Allocating a VPIImage

CHECK_STATUS(vpiImageCreate(cols, rows, VPI_IMAGE_FORMAT_U8, 0, &image));

Free a VPIImage

vpiImageDestroy(image);

Few ways to create images

  • vpiImageCreate
  • vpiImageCreateWrapper (from wrapping VPIImage around some other data)
  • vpiImageLockData / vpiImageUnlock (for getting the raw pointer from VPI, wrap this around another data structure)

VPIImageFormats

I realize that an image format is tightly coupled with how it is stored in memory. So what are the different formats?

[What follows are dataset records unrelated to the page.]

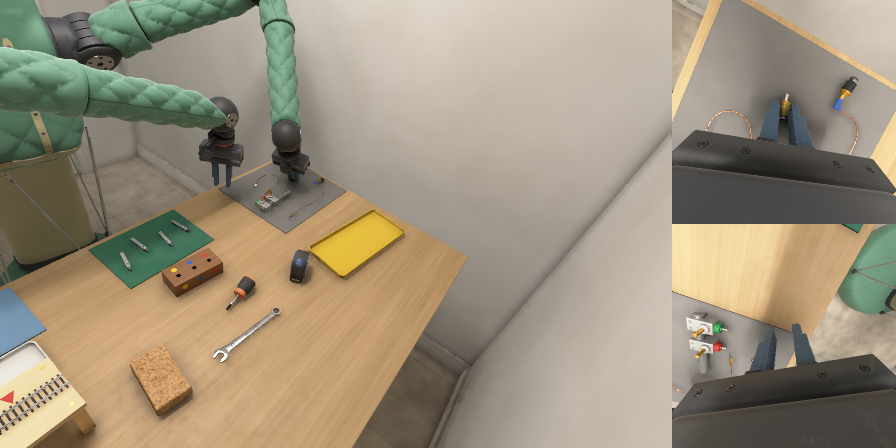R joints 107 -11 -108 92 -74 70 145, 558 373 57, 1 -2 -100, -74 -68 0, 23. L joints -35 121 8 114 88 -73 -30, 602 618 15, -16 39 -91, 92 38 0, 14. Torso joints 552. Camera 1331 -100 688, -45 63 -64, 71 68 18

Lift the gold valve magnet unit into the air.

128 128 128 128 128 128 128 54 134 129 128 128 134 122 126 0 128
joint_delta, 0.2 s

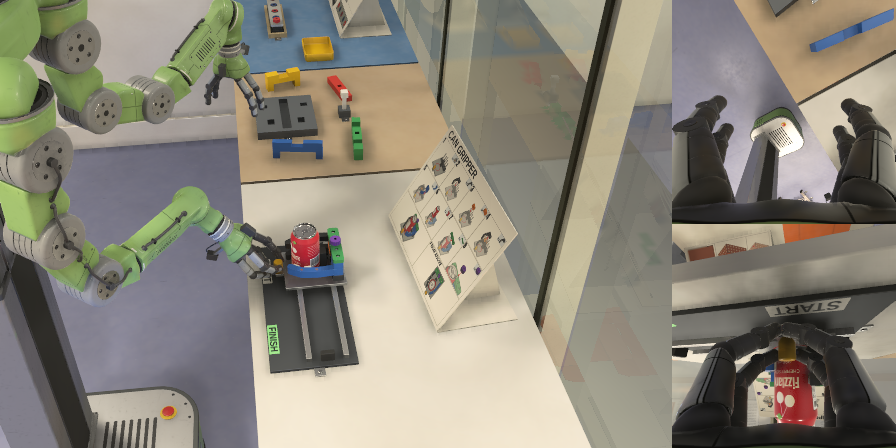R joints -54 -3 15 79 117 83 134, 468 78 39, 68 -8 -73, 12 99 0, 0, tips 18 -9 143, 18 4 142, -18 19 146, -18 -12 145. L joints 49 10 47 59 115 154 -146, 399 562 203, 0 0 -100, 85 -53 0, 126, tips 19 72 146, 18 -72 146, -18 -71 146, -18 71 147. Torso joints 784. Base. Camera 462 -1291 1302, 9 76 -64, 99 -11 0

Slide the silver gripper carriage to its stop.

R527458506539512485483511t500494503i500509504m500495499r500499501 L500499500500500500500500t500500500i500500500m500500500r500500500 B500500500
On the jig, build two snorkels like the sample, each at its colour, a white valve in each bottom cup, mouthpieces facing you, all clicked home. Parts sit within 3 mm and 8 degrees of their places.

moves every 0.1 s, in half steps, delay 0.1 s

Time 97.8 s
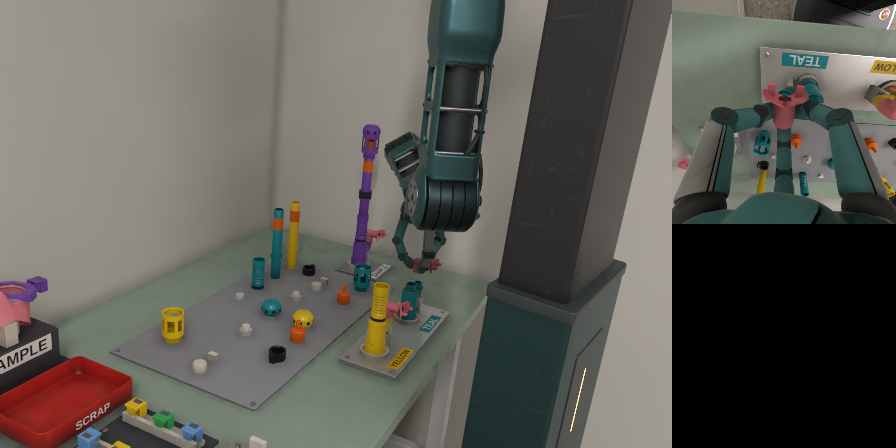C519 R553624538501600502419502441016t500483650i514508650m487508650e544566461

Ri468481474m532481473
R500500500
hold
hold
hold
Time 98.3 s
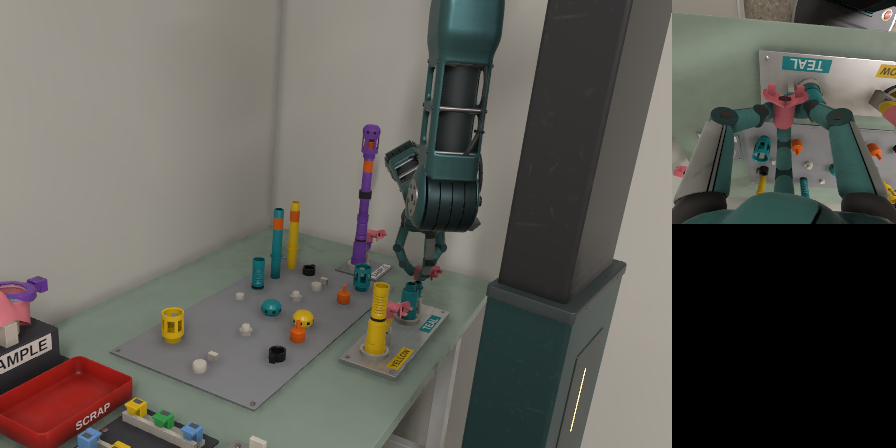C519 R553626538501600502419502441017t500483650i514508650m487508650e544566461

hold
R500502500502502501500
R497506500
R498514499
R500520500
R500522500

The higher level thing is this

/** Represents the available methods to access image contents.
 * The correct method depends on \ref VPIImageData::bufferType. */
typedef union VPIImageBufferRec
{
    /** Image stored in pitch-linear layout.
     * To be used when \ref VPIImageData::bufferType is:
     * - \ref VPI_IMAGE_BUFFER_HOST_PITCH_LINEAR
     * - \ref VPI_IMAGE_BUFFER_CUDA_PITCH_LINEAR
     */
    VPIImageBufferPitchLinear pitch;
 
    /** Image stored in a `cudaArray_t`.
     * To be used when \ref VPIImageData::bufferType is:
     * - \ref VPI_IMAGE_BUFFER_CUDA_ARRAY
     */
    cudaArray_t cudaarray;
 
    /** Image stored as an EGLImageKHR.
     * To be used when \ref VPIImageData::bufferType is:
     * - \ref VPI_IMAGE_BUFFER_EGLIMAGE
     */
    EGLImageKHR egl;
 
    /** Image stored as an NvBuffer file descriptor.
     * To be used when \ref VPIImageData::bufferType is:
     * - \ref VPI_IMAGE_BUFFER_NVBUFFER
     */
    int fd;
 
} VPIImageBuffer;

https://docs.nvidia.com/vpi/group__VPI__Image.html#unionVPIImageBuffer https://docs.nvidia.com/vpi/group__VPI__ImageFormat.html

So for grayscale, they only have 1 channel

 #define VPI_IMAGE_FORMAT_U8 VPI_DETAIL_MAKE_NONCOLOR_FMT1(PL, UNSIGNED, X000, X8)
 
#define VPI_IMAGE_FORMAT_U8_BL VPI_DETAIL_MAKE_NONCOLOR_FMT1(BL, UNSIGNED, X000, X8)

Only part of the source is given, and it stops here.